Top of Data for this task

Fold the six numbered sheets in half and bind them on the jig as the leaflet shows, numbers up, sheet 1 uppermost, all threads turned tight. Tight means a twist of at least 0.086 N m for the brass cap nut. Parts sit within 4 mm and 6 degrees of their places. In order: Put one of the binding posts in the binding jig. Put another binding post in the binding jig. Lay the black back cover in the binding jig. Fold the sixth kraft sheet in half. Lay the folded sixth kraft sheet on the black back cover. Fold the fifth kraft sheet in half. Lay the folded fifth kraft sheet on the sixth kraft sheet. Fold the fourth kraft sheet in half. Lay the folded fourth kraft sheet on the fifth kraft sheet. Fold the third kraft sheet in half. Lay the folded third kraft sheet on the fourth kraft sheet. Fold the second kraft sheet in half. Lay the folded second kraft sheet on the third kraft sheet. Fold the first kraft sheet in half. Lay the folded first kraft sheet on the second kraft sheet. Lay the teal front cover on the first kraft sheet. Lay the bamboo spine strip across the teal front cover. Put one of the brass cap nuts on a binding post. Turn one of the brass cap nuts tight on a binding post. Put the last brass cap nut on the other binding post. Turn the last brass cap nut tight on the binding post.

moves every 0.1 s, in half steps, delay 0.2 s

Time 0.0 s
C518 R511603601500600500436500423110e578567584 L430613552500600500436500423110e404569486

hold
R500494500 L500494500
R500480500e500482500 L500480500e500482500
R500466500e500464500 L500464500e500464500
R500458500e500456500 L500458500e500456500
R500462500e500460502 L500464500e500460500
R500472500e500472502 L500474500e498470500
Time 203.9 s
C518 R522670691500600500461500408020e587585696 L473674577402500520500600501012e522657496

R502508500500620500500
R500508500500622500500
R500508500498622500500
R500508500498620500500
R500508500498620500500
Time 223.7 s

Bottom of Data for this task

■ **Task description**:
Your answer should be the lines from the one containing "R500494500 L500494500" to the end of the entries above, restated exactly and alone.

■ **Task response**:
R500494500 L500494500
R500480500e500482500 L500480500e500482500
R500466500e500464500 L500464500e500464500
R500458500e500456500 L500458500e500456500
R500462500e500460502 L500464500e500460500
R500472500e500472502 L500474500e498470500
Time 203.9 s
C518 R522670691500600500461500408020e587585696 L473674577402500520500600501012e522657496

R502508500500620500500
R500508500500622500500
R500508500498622500500
R500508500498620500500
R500508500498620500500
Time 223.7 s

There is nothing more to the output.